Perspective - (2022) Volume 11, Issue 3

Exponentiated Standardized Half Logistic Distribution

Hayashi Nakao*
*Correspondence: Hayashi Nakao, Department of Mathematics, Osaka University, Toyonaka, Osaka, Japan, Email:
Department of Mathematics, Osaka University, Toyonaka, Osaka, Japan

Received: 05-Mar-2022, Manuscript No. jacm-22-65874; Editor assigned: 07-Mar-2022, Pre QC No. P-65874; Reviewed: 21-Mar-2022, QC No. Q-65874; Revised: 22-Mar-2022, Manuscript No. R-65874; Published: 29-Mar-2022 , DOI: 10.37421/ 2168-9679.2022.11.461
Citation: Nakao, Hayashi. “Exponentiated Standardized Half Logistic Distribution.” J Appl Computat Math 11 (2022): 461.
Copyright: © 2022 Nakao H. This is an open-access article distributed under the terms of the Creative Commons Attribution License, which permits unrestricted use, distribution, and reproduction in any medium, provided the original author and source are credited.

Introduction

Rainfall intensity prediction or forecast is vital in designing hydraulic structures and flood and erosion control structures. In this work, meteorological data were obtained from the National Aeronautics and Space Administration’s (NASA) website. Models estimating maximum rainfall intensities were derived, and some meteorological factors’ effects on the models were tested. The meteorological factors considered include annual relative humidity averages, specific humidity, temperature range at 2 m, maximum temperature, and minimum temperature. This research was aimed at developing a model for estimating maximum rainfall intensities, and the effects of various meteorological factors on the models were investigated. The exponentiated standardized half logistic distribution (ESLD) was used to model the effects of the factors and return periods on 35 years’ (1984–2018) annual maxima monthly rainfall intensities for Port Harcourt metropolis, Nigeria.
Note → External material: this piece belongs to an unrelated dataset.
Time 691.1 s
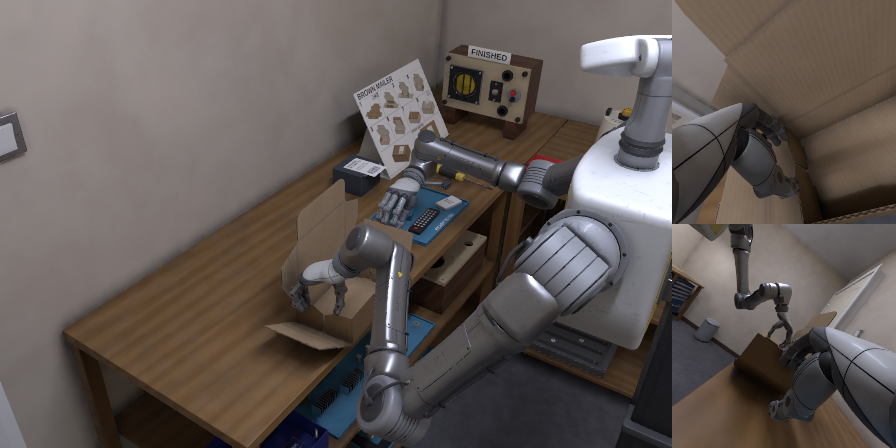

The model parameters were estimated using the maximum likelihood estimation method. Compared with the results from the five standard distributions, three criteria were used to determine the best-performed distribution. These indicated that the ESLD performed considerably better than the other five compared distributions. Only the return period had significant effects on the model for the rainfall intensity prediction since, while the effects of the meteorological factors are insignificant.

Description

Different meteorological conditions impact precipitation in three ways: (1) how intense it is, (2) how large it is, and (3) how long it lasts. The parameters such as minimum and maximum temperatures, specific humidity, and relative humidity may affect climatic conditions. Since the 1960s, the public has focused attention on how rapidly industrial and agricultural expansion is taking place and other things such as changes in climate and precipitation, climate change, and human activities on water resources management. The conclusion to be drawn from this research is that it is reasonable to say that precipitation and temperature are highly relevant factors in investigations related to climate change and hydrologic cycle change.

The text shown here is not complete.